Фима утром забежал к ним, дал триста долларов и сказал, что это все, надо уезжать в Россию и работать над новым циклом – кошки уже не канают, надо работать с собаками. Через день они съехали к Таниной подруге в Квинс, где прожили восемь месяцев на шее порядочной подруги в творческих судорогах художника, который или лежал на диване, или пил на Брайтоне с мужиками без художественных наклонностей. Они жалели его, слушали бред о Москве и давали доллар на метро. Лермонтова стала отчетливо осознавать, что ничем помочь не может, и засобиралась домой на Родину, помня, что и эта глава ее жизни завершилась на печальной ноте. Прилетев в Москву, она обрадовалась, залегла в Перове на неделю в постель и стала думать, что делать дальше. Сделала сто звонков всем знакомым, сообщила, что жива, и один звонок оказался результативным.

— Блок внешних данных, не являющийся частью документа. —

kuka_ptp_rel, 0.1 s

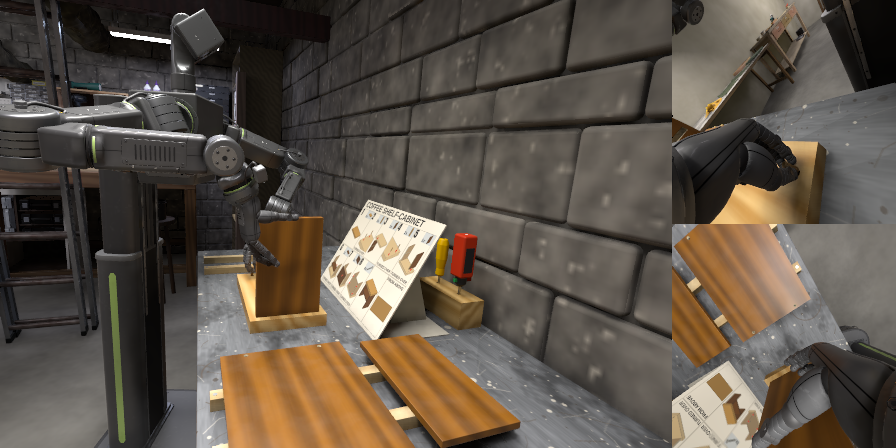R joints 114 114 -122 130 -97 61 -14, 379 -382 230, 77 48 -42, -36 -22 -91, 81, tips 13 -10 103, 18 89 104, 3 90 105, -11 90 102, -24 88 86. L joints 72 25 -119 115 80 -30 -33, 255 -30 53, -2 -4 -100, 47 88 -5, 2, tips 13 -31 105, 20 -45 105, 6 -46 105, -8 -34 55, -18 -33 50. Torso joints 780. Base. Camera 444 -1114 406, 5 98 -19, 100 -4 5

Знакомая подруга, работавшая на радиостанции для геев и лесбиянок, предложила ей в ночном эфире говорить с ними об их проблемах и ставить музыку определенной ориентации. Попробовала несколько раз, ее взяли. Ей удавалась интонация сочувствия, и она стала популярной, ей писали письма, электронный адрес ее сайта трещал от фото и предложений руки, ног и других членов. В коридоре студии она увидела молодого человека с футляром. Она остановила его и завела с ним разговор: кто он, что играет? Мальчик был пухлым, хлопал ресницами и не понимал, чего хочет эта тетка. Тетка Лермонтова быстро уложила саксофониста в свою постель, и у нее одновременно образовался и муж, и сын. Он был нежным и бесконечно глупым юношей, весь свой ум он выдувал в саксофон, а остальное время смотрел DVD и курил на балконе. Лермонтова звонила ему каждый час, беспокоилась, как он там без нее, была ему и мамой, и папой, что для него, сироты, было нелишним. Мальчик был неконфликтный, без друзей и вредных привычек, дул в свою дудку. Таня пыталась его куда-нибудь воткнуть, но, увы, он был не Бутман; тогда она устроила его продавцом в ночной ларек, где он продавал пиво и жвачку. Днем он спал, вечером дул в саксофон и гладил свою маму-жену с нерастраченной нежностью сироты. Лермонтова купалась в его любви, как старая блядь на пенсии с молодым жеребцом. На душе было легко и светло, ее малыш толстел от обильной еды и внимания мамы Тани, записал альбом для саксофона с табуреткой – это был Танин креатив. Прокрутила несколько раз в эфире для геев его композиции, он получил работу в гей-клубе «Сладкая жизнь» и стал артистом, о чем и не мечтал. Беда пришла внезапно в виде чиновника префектуры, который отвечал за строительство в округе. Он был небедным дядей, семья жила в Германии без права переписки и возвращения на Родину. Чиновник в гей-клубе был в авторитете, его боялись, и он имел всех во все места. Глаз его упал на саксофониста, он стал его обхаживать, запутал и растлил душу несмышленышу. Мама у него уже была, он хотел папу и получил его. Папа забрал его к себе на дачу в Серебряный бор, где среди елок и берез он зажил как принц.
Малыш Тане не звонил, это было запрещено. Таня смирилась с этим, чиновник объяснил ей, что ему нужнее, и дал ей десятку на новую машину.
Все это мне рассказала она за одну ночь после двухлетнего необщения. Сильная, неутомимая, она до сих пор крутится как белка, работает как лошадь, не печалится, верит в себя и свою судьбу, ждет своего мужчину, не забывая всех тех, кто был с ней. Она любит их всех, как своих сыновей, общается с ними время от времени. Может быть, на взгляд других, ее жизнь – путанна и несчастна, но это не так. Ее счастье в них; она растворяется в мужчинах без остатка, без второго плана, падает в них, как в омут, и корабль ее все плывет и плывет!!!